当然,更重要的相通之处是男女感情交流的过程——都有点像男老师给女学生上课。《伤逝》最为典型。《玉梨魂》里“教与学”的关系模式表面上是男主角教女主角的小孩,女方好像更有才。但是在思想观念上还是男的比较开放。郁达夫写文人女工交流,也包含着启蒙拯救的用意。倪焕之追求金佩璋,也是在宣传教育救国的理念,拖手仔(拍拖)、kiss、炒饭(做爱),都是没有的。

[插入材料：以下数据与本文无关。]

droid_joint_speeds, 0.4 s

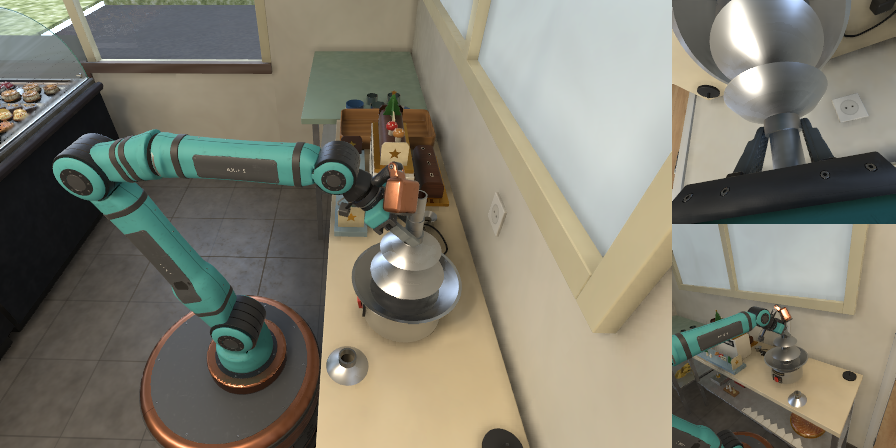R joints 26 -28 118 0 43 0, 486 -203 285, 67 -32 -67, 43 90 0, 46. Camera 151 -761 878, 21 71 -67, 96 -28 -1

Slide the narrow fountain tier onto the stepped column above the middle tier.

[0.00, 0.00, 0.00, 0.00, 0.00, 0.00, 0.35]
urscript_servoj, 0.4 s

在重读《伤逝》时我们已经概括,“爱情小说=教育小说=知识分子启蒙大众”。结果,除了《春风沉醉的晚上》“发乎情,止乎礼”以外,鸳鸯蝴蝶《玉梨魂》,新文学的《倪焕之》,竟然重复同一个悲剧结尾——女方成了牺牲品,男人死于革命战场。《伤逝》再发展下去,涓生恐怕也是同一命运。
茅盾的《创造》,延续又反转了20年代爱情小说的启蒙教育模式。
小说只写早上起床前男人的意识流。君实又有钱又有文化,但找不到合意女人。他想:“社会既然不替我准备好了理想的夫人,我就来创造一个!”“创造”这个词可能有点讽刺创造社。男女相爱,互相影响有可能,有意改造已不妥,何况“创造”?一张白纸,好让男人画最新最美的图画?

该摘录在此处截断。